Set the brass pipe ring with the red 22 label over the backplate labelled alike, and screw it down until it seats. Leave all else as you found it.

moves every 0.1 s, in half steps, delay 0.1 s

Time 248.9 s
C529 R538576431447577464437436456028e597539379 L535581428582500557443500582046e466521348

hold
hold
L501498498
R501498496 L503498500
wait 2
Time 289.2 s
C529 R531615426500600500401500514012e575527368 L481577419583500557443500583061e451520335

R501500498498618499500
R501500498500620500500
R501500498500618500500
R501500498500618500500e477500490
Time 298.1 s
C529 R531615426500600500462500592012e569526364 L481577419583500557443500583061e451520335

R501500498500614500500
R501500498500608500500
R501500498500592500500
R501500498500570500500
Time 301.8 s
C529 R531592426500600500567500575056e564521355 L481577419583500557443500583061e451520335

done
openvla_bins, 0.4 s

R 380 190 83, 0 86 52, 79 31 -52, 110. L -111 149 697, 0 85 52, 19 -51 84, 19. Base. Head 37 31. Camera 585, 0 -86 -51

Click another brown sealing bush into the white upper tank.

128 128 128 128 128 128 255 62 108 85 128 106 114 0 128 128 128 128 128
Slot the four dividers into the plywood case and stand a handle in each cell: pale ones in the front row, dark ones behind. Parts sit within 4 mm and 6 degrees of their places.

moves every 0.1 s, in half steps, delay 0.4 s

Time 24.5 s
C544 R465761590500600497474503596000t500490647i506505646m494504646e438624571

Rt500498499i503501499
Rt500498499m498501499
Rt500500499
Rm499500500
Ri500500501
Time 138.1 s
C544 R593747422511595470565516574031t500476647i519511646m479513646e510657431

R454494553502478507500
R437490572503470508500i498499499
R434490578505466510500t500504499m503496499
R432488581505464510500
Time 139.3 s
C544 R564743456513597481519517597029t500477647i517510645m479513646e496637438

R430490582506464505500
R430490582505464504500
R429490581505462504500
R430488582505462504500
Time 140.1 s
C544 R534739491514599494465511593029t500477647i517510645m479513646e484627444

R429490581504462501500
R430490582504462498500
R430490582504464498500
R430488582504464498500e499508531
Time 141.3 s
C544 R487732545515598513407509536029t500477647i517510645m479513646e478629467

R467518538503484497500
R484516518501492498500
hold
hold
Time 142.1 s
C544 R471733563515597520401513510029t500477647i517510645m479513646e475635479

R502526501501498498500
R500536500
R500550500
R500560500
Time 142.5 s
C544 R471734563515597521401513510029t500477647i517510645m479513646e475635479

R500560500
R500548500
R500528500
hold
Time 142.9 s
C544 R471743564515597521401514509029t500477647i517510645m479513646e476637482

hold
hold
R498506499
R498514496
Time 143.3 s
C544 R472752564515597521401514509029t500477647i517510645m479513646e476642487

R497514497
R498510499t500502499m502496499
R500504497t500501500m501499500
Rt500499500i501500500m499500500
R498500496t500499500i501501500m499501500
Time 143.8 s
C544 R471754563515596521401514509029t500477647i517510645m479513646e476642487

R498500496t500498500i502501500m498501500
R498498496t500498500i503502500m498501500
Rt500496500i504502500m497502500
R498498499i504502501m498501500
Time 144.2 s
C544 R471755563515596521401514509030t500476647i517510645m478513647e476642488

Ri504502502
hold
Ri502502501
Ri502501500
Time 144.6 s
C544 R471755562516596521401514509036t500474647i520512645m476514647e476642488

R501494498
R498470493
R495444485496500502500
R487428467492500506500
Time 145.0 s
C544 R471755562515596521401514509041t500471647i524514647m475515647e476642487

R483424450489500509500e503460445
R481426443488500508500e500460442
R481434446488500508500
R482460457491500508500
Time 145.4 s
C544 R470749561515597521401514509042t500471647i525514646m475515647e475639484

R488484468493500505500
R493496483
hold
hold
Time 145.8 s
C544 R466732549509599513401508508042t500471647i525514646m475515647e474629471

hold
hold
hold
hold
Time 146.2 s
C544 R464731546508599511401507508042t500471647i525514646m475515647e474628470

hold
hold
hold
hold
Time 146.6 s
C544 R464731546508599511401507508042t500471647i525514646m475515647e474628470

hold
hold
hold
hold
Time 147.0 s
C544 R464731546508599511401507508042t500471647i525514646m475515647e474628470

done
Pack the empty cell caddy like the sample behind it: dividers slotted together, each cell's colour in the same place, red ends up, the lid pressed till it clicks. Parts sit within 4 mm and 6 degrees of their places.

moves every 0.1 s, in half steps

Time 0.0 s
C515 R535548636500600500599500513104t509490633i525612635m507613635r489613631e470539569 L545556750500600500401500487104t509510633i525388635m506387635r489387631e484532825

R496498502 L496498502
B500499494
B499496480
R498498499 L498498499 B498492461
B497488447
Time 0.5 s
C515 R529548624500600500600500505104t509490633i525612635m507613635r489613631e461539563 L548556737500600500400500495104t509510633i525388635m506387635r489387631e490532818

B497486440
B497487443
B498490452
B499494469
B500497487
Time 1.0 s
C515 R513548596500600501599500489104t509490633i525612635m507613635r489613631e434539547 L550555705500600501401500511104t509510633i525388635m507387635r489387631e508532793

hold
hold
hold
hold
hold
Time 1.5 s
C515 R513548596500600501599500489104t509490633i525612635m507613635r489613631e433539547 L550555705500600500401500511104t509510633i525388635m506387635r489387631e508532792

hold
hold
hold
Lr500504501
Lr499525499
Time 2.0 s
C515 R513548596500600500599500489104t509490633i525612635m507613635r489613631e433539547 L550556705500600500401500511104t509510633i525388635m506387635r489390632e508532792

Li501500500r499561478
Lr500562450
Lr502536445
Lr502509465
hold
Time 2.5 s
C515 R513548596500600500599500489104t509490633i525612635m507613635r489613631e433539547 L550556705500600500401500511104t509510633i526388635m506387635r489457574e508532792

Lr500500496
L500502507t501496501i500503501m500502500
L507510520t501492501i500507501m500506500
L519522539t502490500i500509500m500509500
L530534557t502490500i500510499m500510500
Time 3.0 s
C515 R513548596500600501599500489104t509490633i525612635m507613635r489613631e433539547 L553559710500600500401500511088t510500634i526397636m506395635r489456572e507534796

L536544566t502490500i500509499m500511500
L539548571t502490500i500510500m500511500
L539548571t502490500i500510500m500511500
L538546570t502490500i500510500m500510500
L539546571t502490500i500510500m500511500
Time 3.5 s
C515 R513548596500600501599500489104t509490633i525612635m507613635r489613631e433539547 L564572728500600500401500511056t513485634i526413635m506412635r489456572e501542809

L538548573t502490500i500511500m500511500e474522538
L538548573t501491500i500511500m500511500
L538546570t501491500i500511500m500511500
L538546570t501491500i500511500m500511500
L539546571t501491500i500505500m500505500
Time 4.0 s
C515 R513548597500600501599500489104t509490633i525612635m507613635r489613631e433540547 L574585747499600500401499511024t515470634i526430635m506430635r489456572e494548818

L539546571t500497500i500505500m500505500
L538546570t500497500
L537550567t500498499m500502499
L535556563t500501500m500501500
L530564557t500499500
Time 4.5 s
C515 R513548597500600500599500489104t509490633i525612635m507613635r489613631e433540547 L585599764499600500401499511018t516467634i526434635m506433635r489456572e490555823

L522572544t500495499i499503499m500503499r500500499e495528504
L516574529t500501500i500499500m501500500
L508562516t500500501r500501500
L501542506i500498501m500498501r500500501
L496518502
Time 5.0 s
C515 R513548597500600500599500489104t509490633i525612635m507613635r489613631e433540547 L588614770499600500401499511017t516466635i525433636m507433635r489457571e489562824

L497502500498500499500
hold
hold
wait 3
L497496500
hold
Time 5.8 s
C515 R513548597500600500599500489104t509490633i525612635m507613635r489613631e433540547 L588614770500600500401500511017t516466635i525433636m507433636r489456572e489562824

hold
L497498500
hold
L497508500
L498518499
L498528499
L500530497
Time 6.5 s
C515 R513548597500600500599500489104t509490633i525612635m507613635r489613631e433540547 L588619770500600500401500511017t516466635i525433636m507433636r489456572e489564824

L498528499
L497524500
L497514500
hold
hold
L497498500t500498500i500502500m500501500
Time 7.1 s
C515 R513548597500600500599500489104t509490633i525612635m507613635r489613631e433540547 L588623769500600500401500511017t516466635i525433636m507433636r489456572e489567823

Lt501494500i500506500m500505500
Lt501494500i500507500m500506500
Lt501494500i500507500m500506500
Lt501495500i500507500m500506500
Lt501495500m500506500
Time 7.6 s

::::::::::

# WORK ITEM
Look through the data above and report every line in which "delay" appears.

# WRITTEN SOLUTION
moves every 0.1 s, in half steps, delay 0.1 s
moves every 0.1 s, in half steps, delay 0.4 s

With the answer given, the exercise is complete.